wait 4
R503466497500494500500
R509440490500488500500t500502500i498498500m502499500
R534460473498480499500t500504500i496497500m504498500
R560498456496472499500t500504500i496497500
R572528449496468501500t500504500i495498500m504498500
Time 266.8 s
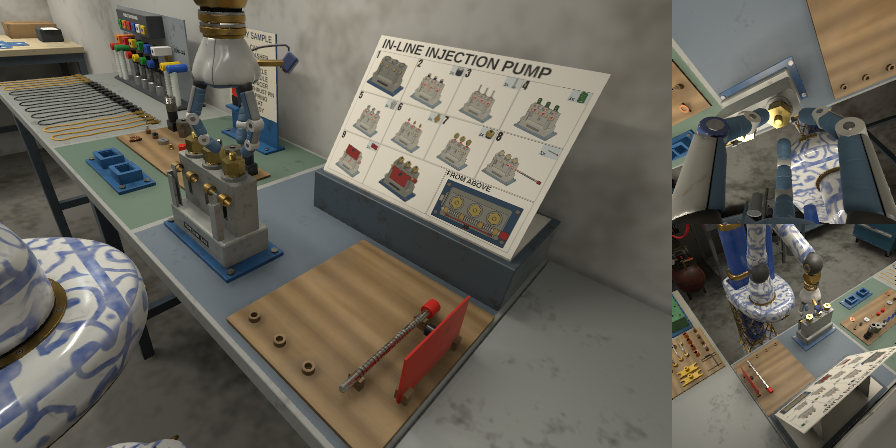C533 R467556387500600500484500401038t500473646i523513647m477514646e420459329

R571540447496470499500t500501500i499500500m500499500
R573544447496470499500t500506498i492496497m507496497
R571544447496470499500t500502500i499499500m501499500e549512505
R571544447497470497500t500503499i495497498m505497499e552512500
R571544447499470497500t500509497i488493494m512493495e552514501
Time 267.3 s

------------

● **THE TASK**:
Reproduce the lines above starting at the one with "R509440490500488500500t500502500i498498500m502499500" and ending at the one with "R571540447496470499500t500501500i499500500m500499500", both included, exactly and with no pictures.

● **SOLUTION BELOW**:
R509440490500488500500t500502500i498498500m502499500
R534460473498480499500t500504500i496497500m504498500
R560498456496472499500t500504500i496497500
R572528449496468501500t500504500i495498500m504498500
Time 266.8 s
C533 R467556387500600500484500401038t500473646i523513647m477514646e420459329

R571540447496470499500t500501500i499500500m500499500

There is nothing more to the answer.